- Born: 1940 (age 85–86)
- Education: University of Texas at Austin Texas Technical College
- Scientific career
- Fields: Electronic engineer and physicist
- Workplaces: Texas Tech University Office of Naval Research Colorado State University Arizona State University
- Doctoral advisor: Arwin A. Dougal
- Other academic advisors: Karl-Heinz Seeger
- Doctoral students: Dragica Vasileska

= David K. Ferry =

American physicist

David Keane Ferry (born 1940) is the Regents' Professor of Electrical Engineering at Arizona State University (ASU), notable for his research in semiconductor devices.

==Education==
He received his BSEE, 1962, and MSEE, 1963, both from Texas Technical College. Ferry obtained his PhD under Arwin A. Dougal, 1966, from the University of Texas at Austin with a thesis entitled Anomalous Microwave Emission from Bulk Semiconductors.

==Career==
Following a postdoctoral year in Vienna (1966–67) under Karl-Heinz Seeger, he spent time at Texas Tech University (1967–73), the Office of Naval Research (1973–77), Colorado State University (1977–83), and then joined
Arizona State University in 1983.

==Honors==
He has received a number of honours including the IEEE Cledo Brunetti Award, 1999; IEEE (Phoenix) Engineer of Year, 1990;
Fellow of the IEEE, 1987; Fellow of the American Physical Society, 1974; and Fellow of the Institute of Physics, 2008. His research involves the physics and simulation of semiconductor devices and quantum effects and transport in mesoscopic device structures.

==Books by Ferry==
- The Copenhagen Conspiracy (CRC, Taylor & Francis, 2019)
- The Wigner Function in Science and Technology (IOP Publishing, Bristol, 2018)
- An Introduction to Quantum Transport in Semiconductors (Pan Stanford, Singapore, 2018)
- Semiconductors: Bonds and bands (IOP Publishing, Bristol, 2013)
- Quantum Mechanics (Adam Hilger, Bristol, 1995), 2nd Edition (Inst.

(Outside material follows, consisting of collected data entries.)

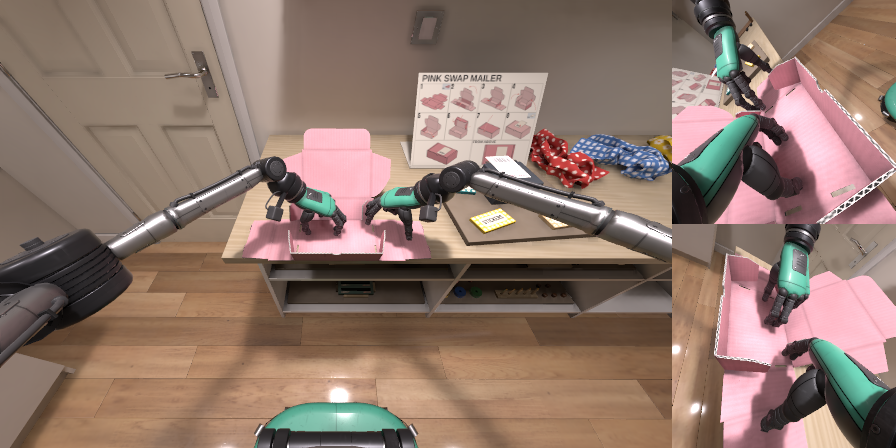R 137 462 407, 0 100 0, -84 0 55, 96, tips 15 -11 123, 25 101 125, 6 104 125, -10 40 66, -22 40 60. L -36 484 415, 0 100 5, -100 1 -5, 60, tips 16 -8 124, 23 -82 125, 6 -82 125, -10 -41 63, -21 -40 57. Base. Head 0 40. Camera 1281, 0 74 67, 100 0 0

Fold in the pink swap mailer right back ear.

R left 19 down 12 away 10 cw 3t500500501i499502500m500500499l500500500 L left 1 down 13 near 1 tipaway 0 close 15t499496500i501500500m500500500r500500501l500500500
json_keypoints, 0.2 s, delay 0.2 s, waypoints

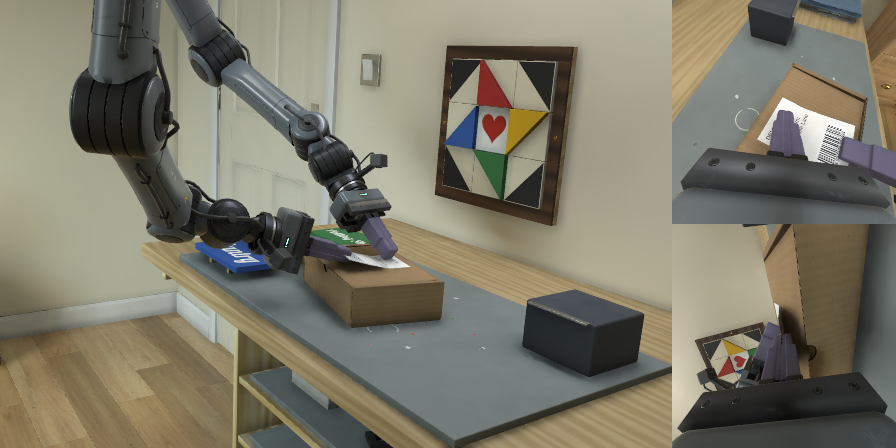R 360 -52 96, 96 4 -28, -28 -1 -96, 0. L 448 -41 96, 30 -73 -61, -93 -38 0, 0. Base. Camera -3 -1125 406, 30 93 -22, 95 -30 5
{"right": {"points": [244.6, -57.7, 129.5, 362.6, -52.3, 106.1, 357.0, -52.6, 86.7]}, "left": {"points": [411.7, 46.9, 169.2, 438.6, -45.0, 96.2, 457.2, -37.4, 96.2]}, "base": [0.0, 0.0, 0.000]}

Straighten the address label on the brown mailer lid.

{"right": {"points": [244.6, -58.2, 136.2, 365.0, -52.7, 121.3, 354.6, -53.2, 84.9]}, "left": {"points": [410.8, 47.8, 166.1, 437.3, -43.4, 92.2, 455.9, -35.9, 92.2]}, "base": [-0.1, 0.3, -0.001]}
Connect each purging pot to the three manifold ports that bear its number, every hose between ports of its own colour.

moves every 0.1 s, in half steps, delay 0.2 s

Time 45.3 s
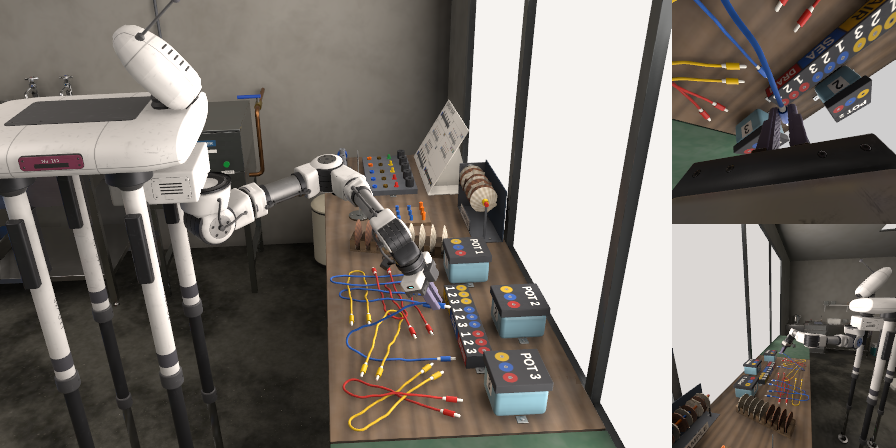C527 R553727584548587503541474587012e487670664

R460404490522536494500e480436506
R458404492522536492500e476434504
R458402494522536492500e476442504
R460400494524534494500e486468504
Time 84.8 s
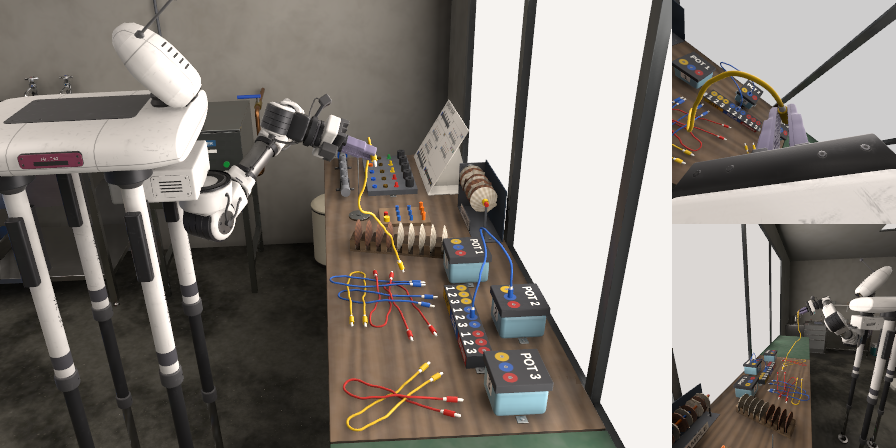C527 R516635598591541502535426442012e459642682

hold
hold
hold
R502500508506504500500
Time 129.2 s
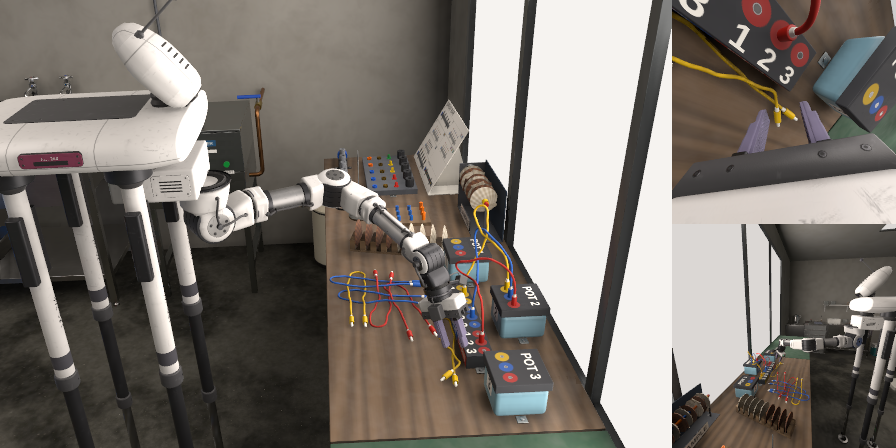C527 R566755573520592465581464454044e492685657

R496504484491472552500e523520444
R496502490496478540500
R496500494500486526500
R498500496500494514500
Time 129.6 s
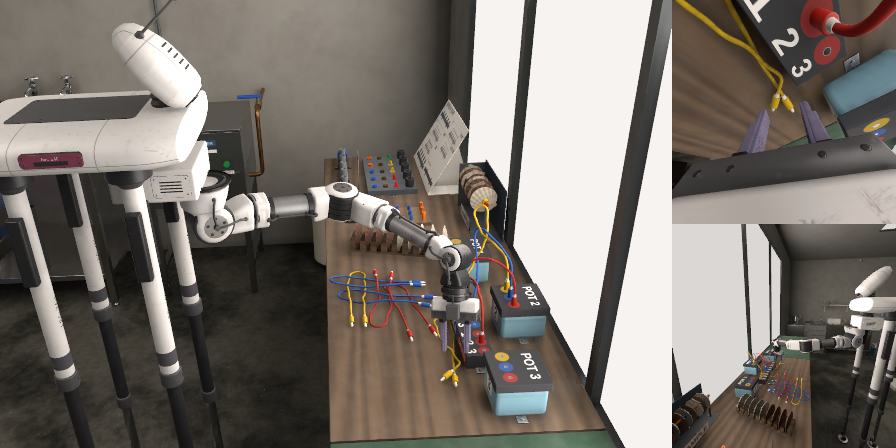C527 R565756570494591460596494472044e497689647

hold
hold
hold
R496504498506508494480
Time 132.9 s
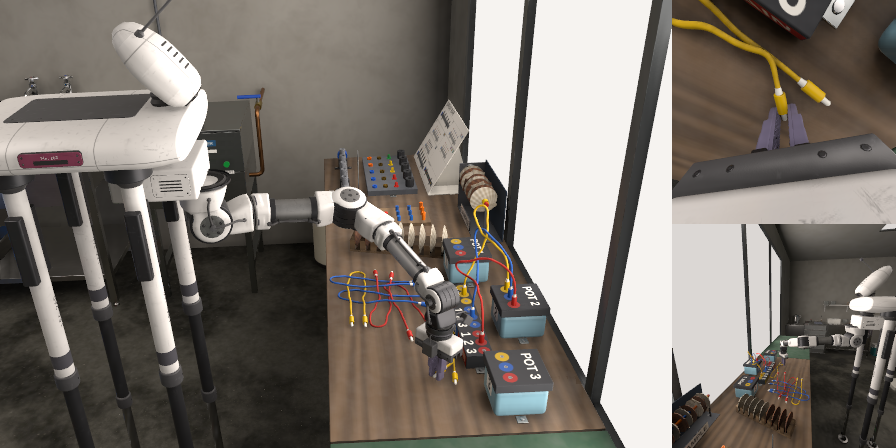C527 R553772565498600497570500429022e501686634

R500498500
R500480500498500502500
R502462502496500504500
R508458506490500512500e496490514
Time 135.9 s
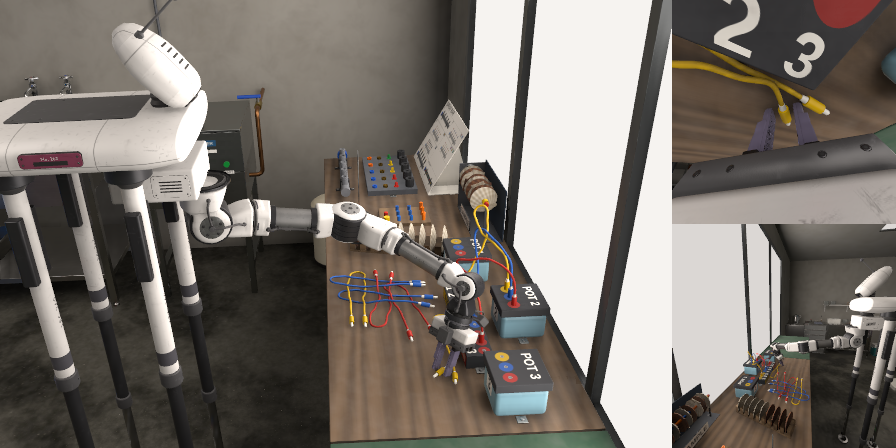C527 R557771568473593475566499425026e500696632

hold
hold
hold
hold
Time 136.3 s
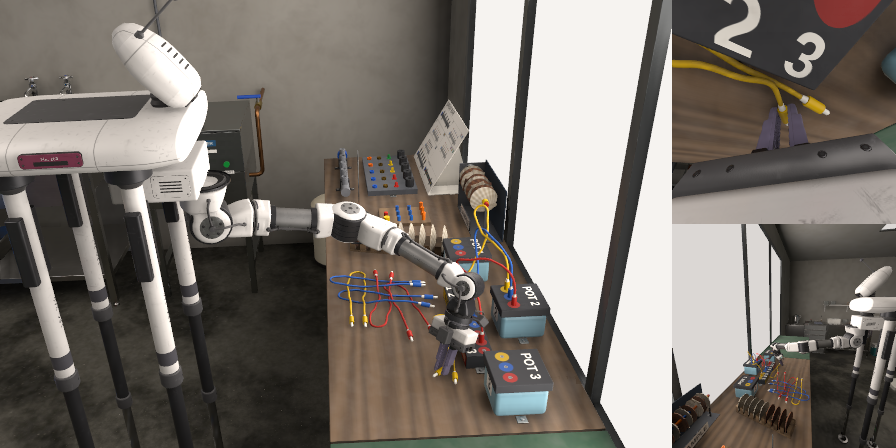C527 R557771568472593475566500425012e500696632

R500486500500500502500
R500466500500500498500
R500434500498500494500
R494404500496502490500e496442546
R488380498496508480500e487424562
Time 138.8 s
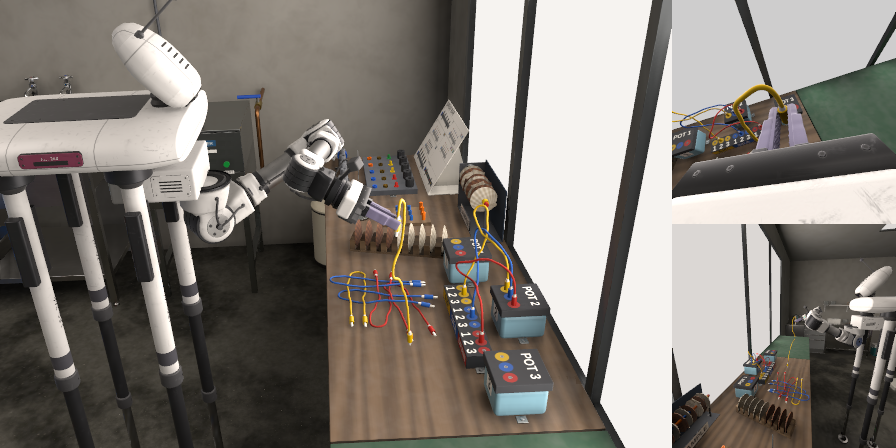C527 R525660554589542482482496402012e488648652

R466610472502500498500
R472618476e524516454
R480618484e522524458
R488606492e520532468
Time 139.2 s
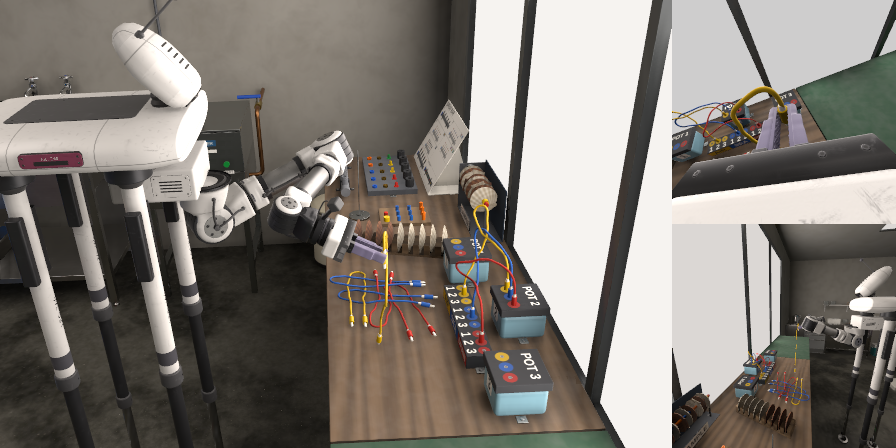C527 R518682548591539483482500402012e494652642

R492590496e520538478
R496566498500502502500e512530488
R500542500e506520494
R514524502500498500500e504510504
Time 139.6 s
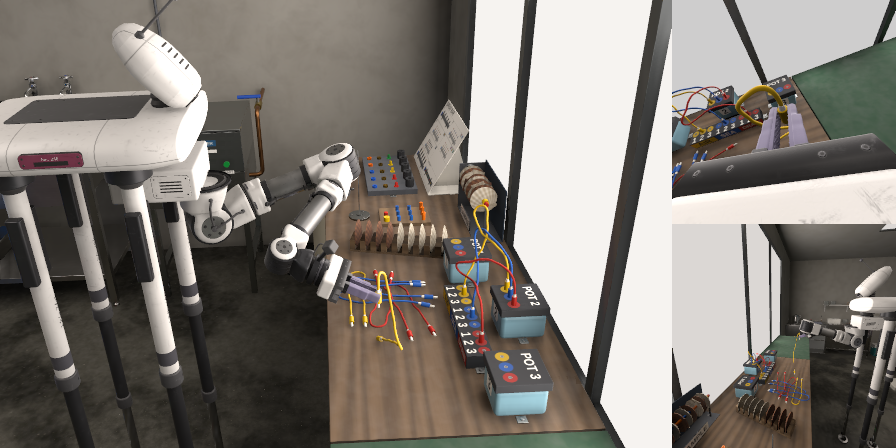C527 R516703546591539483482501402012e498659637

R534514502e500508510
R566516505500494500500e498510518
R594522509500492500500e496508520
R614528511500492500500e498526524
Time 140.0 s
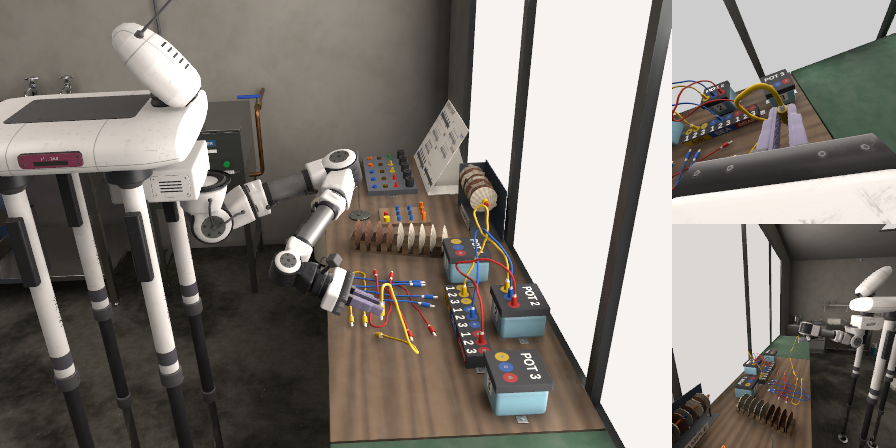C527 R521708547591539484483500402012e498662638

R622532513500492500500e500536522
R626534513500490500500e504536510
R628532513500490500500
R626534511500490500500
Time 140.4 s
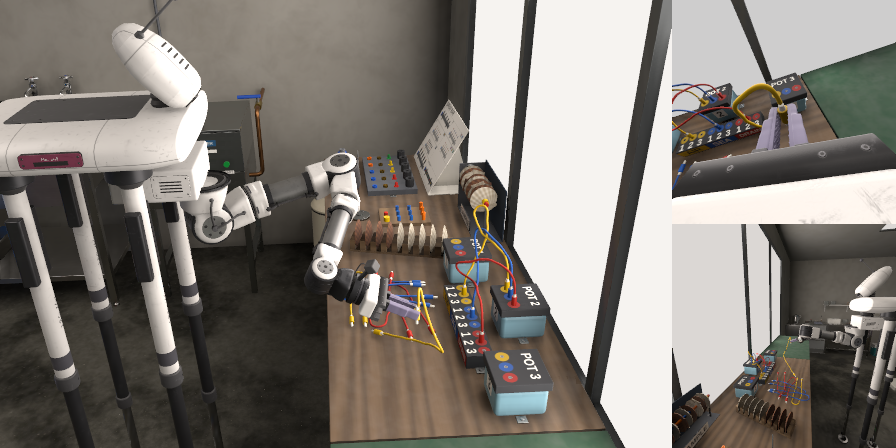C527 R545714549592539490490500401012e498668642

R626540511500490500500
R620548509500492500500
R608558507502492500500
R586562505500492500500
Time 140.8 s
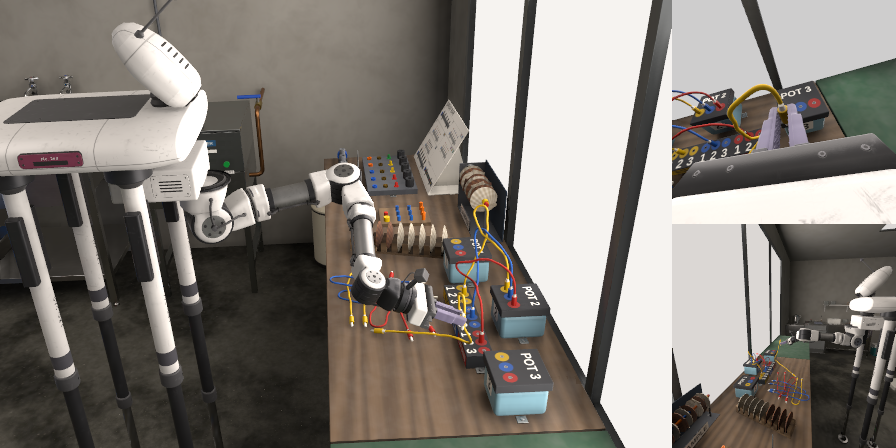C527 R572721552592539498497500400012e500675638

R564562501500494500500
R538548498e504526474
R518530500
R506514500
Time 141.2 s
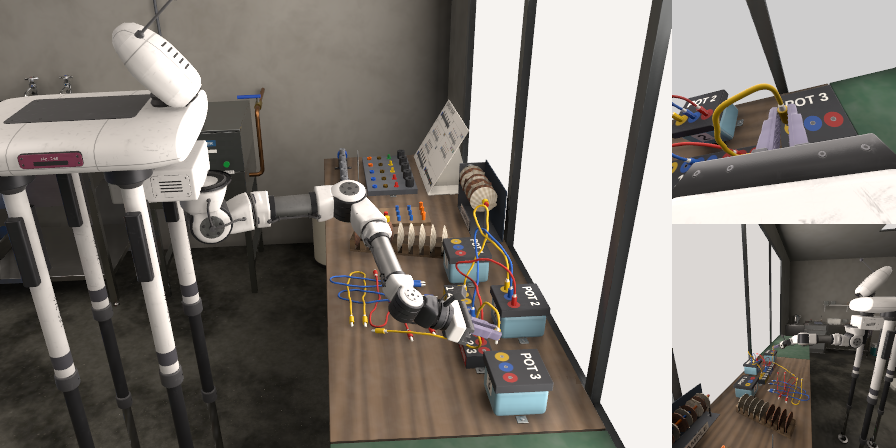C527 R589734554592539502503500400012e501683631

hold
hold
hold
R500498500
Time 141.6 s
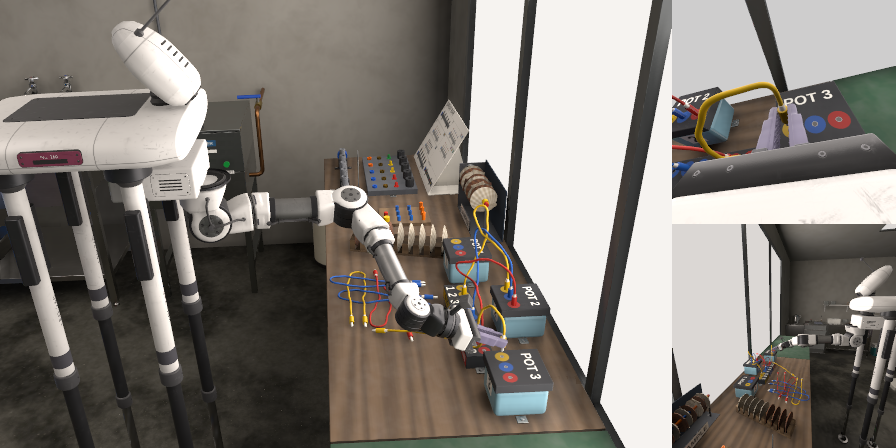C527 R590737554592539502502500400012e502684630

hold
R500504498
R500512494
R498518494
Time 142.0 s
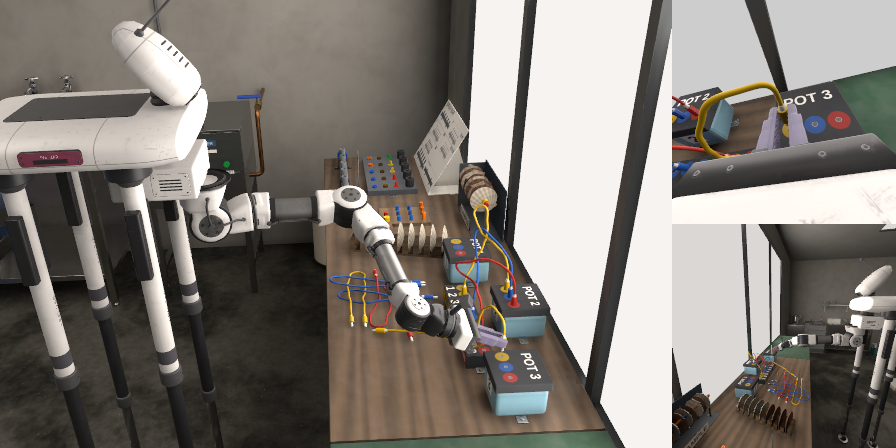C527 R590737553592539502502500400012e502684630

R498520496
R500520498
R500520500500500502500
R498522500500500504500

Physics Publ., London, 2000)
- Quantum Transport in Ultra-small Devices (Plenum, New York, 1995), Edited with Hal Grubin, Carlo Jacoboni, and Antti-Pekka Jauho
- Transport in Nanostructures (Cambridge University Press, Cambridge, 1997), with Steve Goodnick
- Semiconductor Transport (Taylor and Francis, London, 2001)
- Electronic Materials and Devices (Academic Press, San Diego, 2001), with Jon Bird.